In the previous blog, I also introduced the storage method of integer type, so let's introduce the storage method of floating point type in this article.
content
Floating point storage rules
According to the international standard IEEE (Institute of Electrical and Electronics Engineering) 754, any binary floating-point number V can be represented in the following form: (-1)^S * M * 2^E(1) (-1)^S represents the sign bit. When S=0, V is a positive number; when S=1, V is a negative number.(2) M represents a significant number, greater than or equal to 1 and less than 2.(3) 2^E represents the exponent bit.
deposit rules
IEEE 754 states:For a 32 -bit floating-point number, the most significant 1 bit is the sign bit S , the next 8 bits are the exponent E , and the remaining 23 bits are the significand M.
For 64 -bit floating-point numbers, the most significant 1 bit is the sign bit S , the next 11 bits are the exponent E , and the remaining 52 bits are the significand M.
IEEE 754 also has some special provisions for the significand M and the exponent E.The range of M is: 1≤M<2 , that is, M can be written in the form of 1.xxxxxx , where xxxxxx represents the fractional part.IEEE 754 stipulates that when M is stored in the computer, the first digit of this number is always 1 by default , so it can be discarded and only the following xxxxxx part is saved.
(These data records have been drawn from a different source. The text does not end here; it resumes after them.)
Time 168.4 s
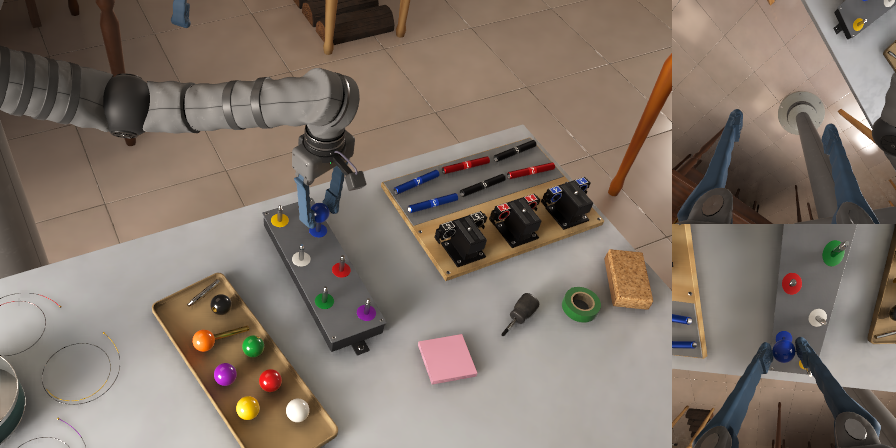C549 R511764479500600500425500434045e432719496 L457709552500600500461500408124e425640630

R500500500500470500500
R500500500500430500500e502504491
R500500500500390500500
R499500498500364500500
For example, when saving 1.01 , only 01 is saved , and when it is read, the first 1 is added. The purpose of this is to save 1 significant figure. Take a 32 -bit floating point number as an example, leaving M with only 23 bits,After rounding off the 1 in the first digit , 24 significant digits can be saved .
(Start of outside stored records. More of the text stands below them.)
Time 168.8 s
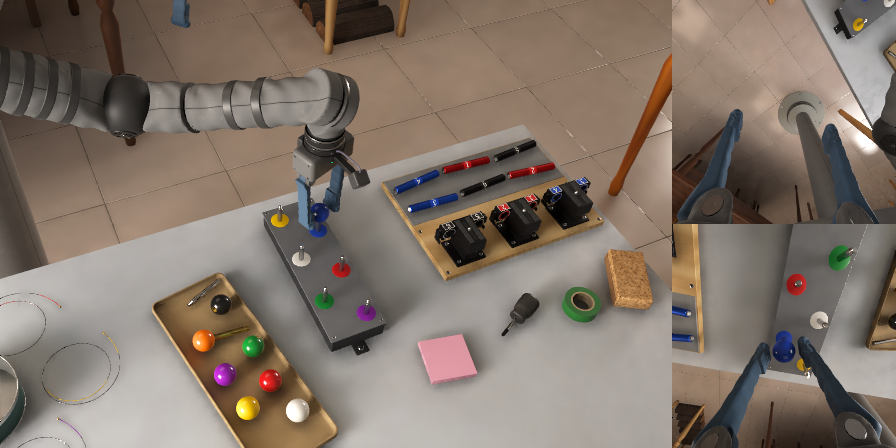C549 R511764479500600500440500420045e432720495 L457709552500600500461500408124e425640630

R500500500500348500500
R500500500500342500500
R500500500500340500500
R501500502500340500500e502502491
As for the index E , the situation is more complicated.First, E is an unsigned integer ( unsigned int )This means that if E is 8 bits, its value range is 0~255 ; if E is 11 bits, its value range is 0~2047 . However, we know that E in scientific notation can have negative numbers, so IEEE 754 stipulates that the real value of E must be added with an intermediate number when stored in memory . For 8 -bit E , this intermediate number is 127 ; For an 11 -bit E , this middleThe number is 1023 . For example, the E of 2^10 is 10 , so when saving as a 32 -bit floating point number, it must be saved as 10+127=137 , that is10001001 。
take out rule
E is not all 0 or not all 1At this time, the floating-point number is represented by the following rules, that is, the calculated value of the exponent E is subtracted from 127 (or 1023) to obtain the real value, and then the significant number M is added with the first 1.for example:The binary form of 0.5 (1/2) is 0.1. Since it is stipulated that the positive part must be 1, that is, the decimal point is shifted to the right by 1, then it is1.0*2^(-1), its order code is -1+127=126, which is expressed as01111110, and the mantissa 1.0 removes the integer part as 0, and fills in 0 to 23 bits 00000000000000000000000, then its binary representation is: 0 01111110 0000000000000000000000(S) (E) (M)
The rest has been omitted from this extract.